Kompositionen (nach Recherchen von Antje Olivier):

Tasteninstrumente

  • Leichte Sonatinen, Variationen über ein Thema von Robert Schumann
  • Andante sostenuto für Klavier solo
  • Capriccio für Klavier (1914)
  • Fantasie F-Dur für Klavier (1918)
  • Suite für Klavier (1945)
  • Elegie für die linke Hand, in „Frauen komponieren“, Mainz, Schott 1985

Kammermusik

  • Scherzo E-Dur für Violine und Klavier
  • Andante tranquillo für Klavier, Violine und Cello
  • Lyrische Sonatine F-Dur in einem Satz für Violine und Klavier
  • Rhapsodie für Violine und Klavier
  • Allegro moderato für Klavier, Violine und Cello (1919)
  • Andante G-Moll für Klaviertrio (1919)
  • Blockflöten-Duett in Kirchentonarten (1957)

Orchestermusik

  • Ouvertüre G-Moll für Orchester (1917)

Vokalmusik

  • Zwei Lieder mit Klavierbegleitung

Diskographie:

  • Lyrische Sonatine F-Dur/Suite für Klavier/Elegie für die linke Hand/Sonate G-Moll für Violine und Klavier/Andante sostenuto für Klavier/Capriccio für Klavier. Ria Schmitz-Gohr (Violine), Else Schmitz-Gohr (Klavier). Tonstudio Breuer, Köln.

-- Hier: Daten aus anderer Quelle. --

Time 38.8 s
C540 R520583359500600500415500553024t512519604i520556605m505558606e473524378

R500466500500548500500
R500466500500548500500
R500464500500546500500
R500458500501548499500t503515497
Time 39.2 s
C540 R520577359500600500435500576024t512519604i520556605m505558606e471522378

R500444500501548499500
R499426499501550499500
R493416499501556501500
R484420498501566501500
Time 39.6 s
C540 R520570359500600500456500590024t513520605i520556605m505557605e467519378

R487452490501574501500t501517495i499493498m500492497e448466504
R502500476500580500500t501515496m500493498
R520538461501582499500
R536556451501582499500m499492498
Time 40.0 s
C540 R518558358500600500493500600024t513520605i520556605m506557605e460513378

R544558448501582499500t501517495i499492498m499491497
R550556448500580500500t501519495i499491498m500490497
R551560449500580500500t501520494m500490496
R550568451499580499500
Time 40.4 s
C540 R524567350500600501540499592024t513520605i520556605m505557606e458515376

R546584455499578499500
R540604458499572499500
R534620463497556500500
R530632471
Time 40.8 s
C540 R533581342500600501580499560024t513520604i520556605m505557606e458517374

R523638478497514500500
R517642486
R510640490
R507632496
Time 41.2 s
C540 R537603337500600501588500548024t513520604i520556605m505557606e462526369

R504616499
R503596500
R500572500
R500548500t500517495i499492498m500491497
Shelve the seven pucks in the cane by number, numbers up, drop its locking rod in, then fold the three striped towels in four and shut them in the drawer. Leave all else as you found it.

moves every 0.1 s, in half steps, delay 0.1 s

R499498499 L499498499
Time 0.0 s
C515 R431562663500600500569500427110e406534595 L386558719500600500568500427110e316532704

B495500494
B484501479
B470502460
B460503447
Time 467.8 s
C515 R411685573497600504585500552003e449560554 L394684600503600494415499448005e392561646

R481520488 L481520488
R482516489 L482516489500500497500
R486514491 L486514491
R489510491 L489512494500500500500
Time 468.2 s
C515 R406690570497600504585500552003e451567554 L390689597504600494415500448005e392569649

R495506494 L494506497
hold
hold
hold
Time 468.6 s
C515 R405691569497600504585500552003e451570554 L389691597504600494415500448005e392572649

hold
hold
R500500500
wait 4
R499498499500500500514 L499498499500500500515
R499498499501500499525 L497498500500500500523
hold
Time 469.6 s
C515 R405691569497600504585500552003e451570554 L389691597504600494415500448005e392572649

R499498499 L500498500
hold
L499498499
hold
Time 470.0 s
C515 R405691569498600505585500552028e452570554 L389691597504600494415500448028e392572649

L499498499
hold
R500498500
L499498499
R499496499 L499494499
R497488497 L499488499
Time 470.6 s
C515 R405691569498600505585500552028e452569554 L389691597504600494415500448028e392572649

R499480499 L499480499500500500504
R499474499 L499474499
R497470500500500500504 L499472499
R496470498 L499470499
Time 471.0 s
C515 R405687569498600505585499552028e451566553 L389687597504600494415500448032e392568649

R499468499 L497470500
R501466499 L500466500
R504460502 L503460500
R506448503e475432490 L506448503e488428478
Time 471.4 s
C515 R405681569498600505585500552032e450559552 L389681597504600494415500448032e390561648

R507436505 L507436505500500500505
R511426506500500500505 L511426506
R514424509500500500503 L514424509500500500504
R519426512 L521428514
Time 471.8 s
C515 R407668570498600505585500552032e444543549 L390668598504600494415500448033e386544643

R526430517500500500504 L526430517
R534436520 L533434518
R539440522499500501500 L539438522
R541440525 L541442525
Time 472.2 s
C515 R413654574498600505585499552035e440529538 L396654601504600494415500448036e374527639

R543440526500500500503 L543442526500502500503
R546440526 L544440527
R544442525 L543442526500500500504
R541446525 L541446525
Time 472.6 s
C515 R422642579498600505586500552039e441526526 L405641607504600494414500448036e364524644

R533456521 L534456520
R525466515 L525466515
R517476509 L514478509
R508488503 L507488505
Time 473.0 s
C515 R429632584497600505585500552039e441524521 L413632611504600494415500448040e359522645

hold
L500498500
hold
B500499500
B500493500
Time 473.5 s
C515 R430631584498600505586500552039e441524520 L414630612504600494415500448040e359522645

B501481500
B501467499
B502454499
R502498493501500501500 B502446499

Literatur über Else Schmitz-Gohr:

  • Rheinische Musikschule. Die wechselhafte Geschichte des Kölner Konservatoriums bis 1975, Norderstedt 2005.
  • Komponistinnen von A bis Z, hrsg. von Antje Olivier, Düsseldorf 1988.
  • International Encyclopedia of Women Composers, hrsg. v. Aaron I. Cohen, New York ²1987.
  • Festschrift zur Gründung des Kölner Konservatoriums, Köln 1960.

Links:

Prof. Else Schmitz-Gohr wird auf der Frauenfriedhofsführung des Kölner Frauengeschichtsvereins näher vorgestellt.

Das Archiv Frau und Musik und das Sophie-Drinker-Institut besitzen Manuskripte und Notenkopien.